Porphyria in anaesthesia
Can be triggered by anaesthetics like ketamin or etomidate. Many other drugs can also trigger attacks.
Corticospinal tracts
Upper motor neurons which decussate (80% forming the lateral tract but 20% don’t remaining the anterior tract) at the medulla and travel from the cortex anterior to the central gyrus and synapse with LMNs in the anterior horn
Epidurals are indicated in?
C-sections, Hernia Repair, Lower limb surgery, Total knee or hip replacement, Urological surgery, Vascular Surgery, Gynae or pelvic surgery, Pain relief for labour, Post-op after trunk/abdominal/orthopaedic surgery.
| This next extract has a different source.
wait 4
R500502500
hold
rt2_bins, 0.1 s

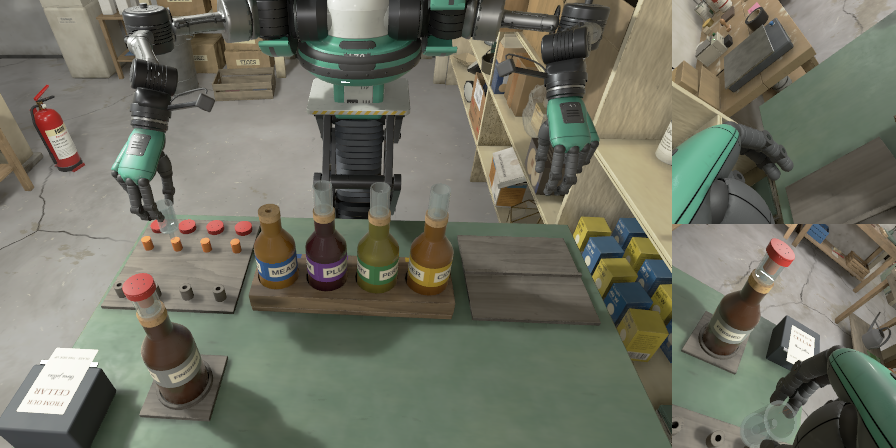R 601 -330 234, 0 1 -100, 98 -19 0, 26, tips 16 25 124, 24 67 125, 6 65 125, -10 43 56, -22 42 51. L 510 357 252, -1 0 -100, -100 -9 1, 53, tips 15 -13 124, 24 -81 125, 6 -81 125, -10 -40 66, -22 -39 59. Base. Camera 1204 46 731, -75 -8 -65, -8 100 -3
Nerves effected by epidurals
C fibres first, then progresses based on size. Clinically cold sensation is lost first and then pain then motor function. LA will also block Autonomic function (dangerous if T1 or above).
Spinal technique
As for epidural. Non-cutting dural-fibre splitting needle (24G sprotte or 26G Whitacre) - once in SAS check by presence of CSF then inject LA/opiod over 10-15seconds.